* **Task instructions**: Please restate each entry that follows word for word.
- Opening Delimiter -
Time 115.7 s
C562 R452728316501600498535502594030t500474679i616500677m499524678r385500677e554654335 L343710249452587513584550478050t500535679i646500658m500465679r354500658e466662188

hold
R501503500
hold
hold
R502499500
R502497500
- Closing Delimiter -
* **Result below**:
Time 115.7 s
C562 R452728316501600498535502594030t500474679i616500677m499524678r385500677e554654335 L343710249452587513584550478050t500535679i646500658m500465679r354500658e466662188

hold
R501503500
hold
hold
R502499500
R502497500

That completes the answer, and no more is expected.